Lu Z, Hardt J, Kim J J
Division of Reproductive Biology Research, Department of Obstetrics and Gynecology, Robert H. Lurie Comprehensive Cancer Center, Northwestern University, Chicago, IL 60611, USA.
Mol Hum Reprod. 2008 Jun;14(6):357-66. doi: 10.1093/molehr/gan023. Epub 2008 May 2.
Homeobox (HOX) A10 is essential for fertility as demonstrated in transgenic mice, specifically affecting implantation and decidualization. Its role in human decidualization, however, remains unknown. In this study, we used gene silencing followed by microarray analysis to decipher the role of HOXA10 during decidualization of human endometrial stromal cells (HESCs). HOXA10 was knocked down using siRNA oligonucleotide transfection and cells were treated with estradiol, medroxyprogesterone acetate and dibutyryl cAMP (H + cAMP) to induce decidualization. Genes significantly regulated were identified using the Affymetrix microarray chip. With this method, 2361 transcripts were significantly altered by 1.5-fold or higher (P < 0.05) with H + cAMP treatment only. Of these genes, 258 were significantly up-regulated by HOXA10 knockdown and 236 transcripts were significantly down-regulated by more than 1.5-fold, totaling 494 genes that were regulated by HOXA10 during decidualization. Data analysis using the Ingenuity System revealed that many of the genes regulated by HOXA10 knockdown during H + cAMP treatment were associated with cell cycle. Real-time PCR was used to confirm that HOXA10 knockdown decreased expression of the cell cycle genes CDC2 and CCNB2. In addition, a higher percentage of cells were arrested in the G2/M phase. Next, we observed that cell proliferation as measured by BrdU incorporation was decreased upon HOXA10 knockdown and H + cAMP treatment. Apoptosis, on the other hand, as measured by Annexin V staining was not influenced by siHOXA10 in decidualizing cells. Together, these data demonstrate that during decidualization of HESC, HOXA10 is actively involved in promoting cell proliferation through the regulation of hundreds of genes.
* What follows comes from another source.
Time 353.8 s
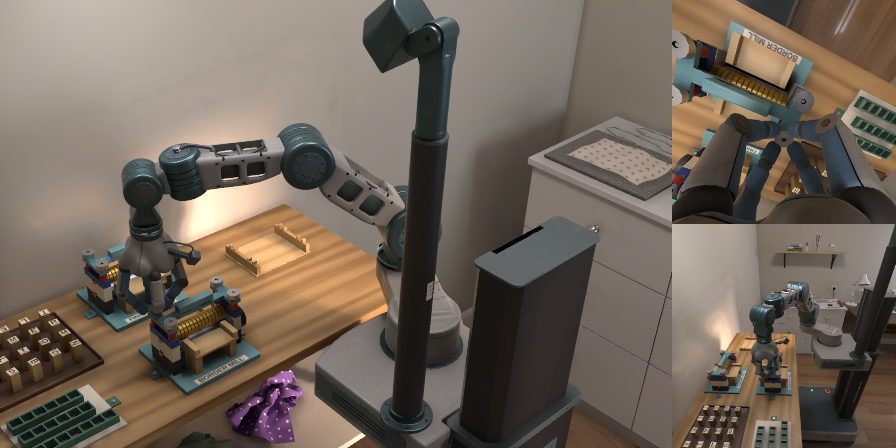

同源框(HOX)A10对生育能力至关重要,这在转基因小鼠中得到了证实,它特别影响着床和蜕膜化。然而,其在人类蜕膜化中的作用仍不清楚。在本研究中,我们采用基因沉默并结合微阵列分析来解读HOXA10在人子宫内膜基质细胞(HESC)蜕膜化过程中的作用。使用小干扰RNA(siRNA)寡核苷酸转染敲低HOXA10,并使用雌二醇、醋酸甲羟孕酮和二丁酰环磷腺苷(H + cAMP)处理细胞以诱导蜕膜化。使用Affymetrix微阵列芯片鉴定显著调控的基因。通过这种方法,仅H + cAMP处理就使2361个转录本显著改变了1.5倍或更高(P < 0.05)。在这些基因中,258个因HOXA10敲低而显著上调,236个转录本显著下调超过1.5倍,在蜕膜化过程中共有494个基因受HOXA10调控。使用Ingenuity系统进行数据分析表明,在H + cAMP处理期间,许多因HOXA10敲低而调控的基因与细胞周期相关。使用实时定量聚合酶链反应(Real-time PCR)来确认HOXA10敲低会降低细胞周期基因细胞周期蛋白依赖性激酶2(CDC2)和细胞周期蛋白B2(CCNB2)的表达。此外,更高比例的细胞停滞在G2/M期。接下来,我们观察到,通过5-溴脱氧尿嘧啶核苷(BrdU)掺入法测量的细胞增殖在HOXA10敲低和H + cAMP处理后降低。另一方面,通过膜联蛋白V染色测量的凋亡在蜕膜化细胞中不受小干扰RNA HOXA10(siHOXA10)的影响。总之,这些数据表明,在HESC蜕膜化过程中,HOXA10通过调控数百个基因积极参与促进细胞增殖。